Teniendo máquinas capaces de realizar un acolchado extraordinario y muchísimo más rápido, puede parecer extraño decidir voluntariamente hacer todo este trabajo puntada a puntada.
Pero no necesariamente estamos buscando el mismo resultado.
El Hand Quilting deja sobre la superficie pequeñas variaciones producidas por nuestras manos. Dependiendo del hilo, del tamaño de las puntadas y de la técnica utilizada, el acolchado puede pasar casi inadvertido o convertirse deliberadamente en parte protagonista del diseño.
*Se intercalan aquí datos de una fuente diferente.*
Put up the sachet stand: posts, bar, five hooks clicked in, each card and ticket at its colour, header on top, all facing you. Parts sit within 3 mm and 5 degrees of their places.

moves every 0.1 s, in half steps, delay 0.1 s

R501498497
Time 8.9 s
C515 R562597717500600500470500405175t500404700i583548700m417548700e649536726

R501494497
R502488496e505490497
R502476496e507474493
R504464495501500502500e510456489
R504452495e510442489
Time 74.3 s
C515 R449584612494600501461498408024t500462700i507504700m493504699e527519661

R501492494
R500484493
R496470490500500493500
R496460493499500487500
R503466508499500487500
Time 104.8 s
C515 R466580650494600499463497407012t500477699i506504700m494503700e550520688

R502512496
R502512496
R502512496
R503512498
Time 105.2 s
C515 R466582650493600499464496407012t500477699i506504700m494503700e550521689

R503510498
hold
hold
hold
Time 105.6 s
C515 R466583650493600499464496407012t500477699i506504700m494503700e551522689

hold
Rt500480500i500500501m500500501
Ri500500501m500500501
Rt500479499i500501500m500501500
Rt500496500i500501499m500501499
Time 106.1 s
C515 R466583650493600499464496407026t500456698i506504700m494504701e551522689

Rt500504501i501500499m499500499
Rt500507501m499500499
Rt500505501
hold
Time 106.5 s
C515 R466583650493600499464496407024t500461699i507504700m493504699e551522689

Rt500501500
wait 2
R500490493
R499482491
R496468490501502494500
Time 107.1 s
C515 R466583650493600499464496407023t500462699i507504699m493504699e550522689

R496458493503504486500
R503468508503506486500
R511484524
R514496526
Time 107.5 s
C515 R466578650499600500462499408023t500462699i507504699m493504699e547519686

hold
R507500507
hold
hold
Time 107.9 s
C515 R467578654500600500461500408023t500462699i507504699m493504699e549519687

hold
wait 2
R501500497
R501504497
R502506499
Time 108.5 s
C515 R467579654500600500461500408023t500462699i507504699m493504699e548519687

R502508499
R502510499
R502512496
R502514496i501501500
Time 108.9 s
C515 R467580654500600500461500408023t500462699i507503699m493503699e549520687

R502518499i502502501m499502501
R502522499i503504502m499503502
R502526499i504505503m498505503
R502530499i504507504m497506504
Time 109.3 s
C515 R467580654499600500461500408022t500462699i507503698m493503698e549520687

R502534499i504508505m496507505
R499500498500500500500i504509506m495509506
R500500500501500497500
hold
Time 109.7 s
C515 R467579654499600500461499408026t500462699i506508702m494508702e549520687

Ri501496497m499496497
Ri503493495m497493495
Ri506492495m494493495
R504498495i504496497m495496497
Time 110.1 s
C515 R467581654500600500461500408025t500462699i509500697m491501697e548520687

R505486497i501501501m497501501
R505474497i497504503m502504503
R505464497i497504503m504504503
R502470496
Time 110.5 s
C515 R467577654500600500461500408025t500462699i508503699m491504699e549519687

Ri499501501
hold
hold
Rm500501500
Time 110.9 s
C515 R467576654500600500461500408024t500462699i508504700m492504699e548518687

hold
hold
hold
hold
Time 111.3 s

También cambia nuestra relación con el proceso.
No necesitamos convertirlo en una competencia por conseguir las puntadas más pequeñas ni intentar reproducir exactamente la manera en que se acolchaba hace doscientos años.
Podemos construir nuestro top a máquina y decidir acolcharlo a mano. Podemos utilizar una técnica tradicional sobre un quilt completamente contemporáneo. Y podemos elegir la máquina para algunos proyectos y nuestras manos para otros.
Porque Hand Quilting no tiene que sustituir al quilting a máquina.
Simplemente nos ofrece otra manera de trabajar con nuestros quilts y otra forma de dibujar con hilo sobre ellos.
Quizás esa sea precisamente la razón por la que, después de tantos siglos, todavía seguimos tomando una aguja entre nuestros dedos.
Yo, por mi parte, después de investigar todo esto, ya tengo muchas ganas de intentarlo.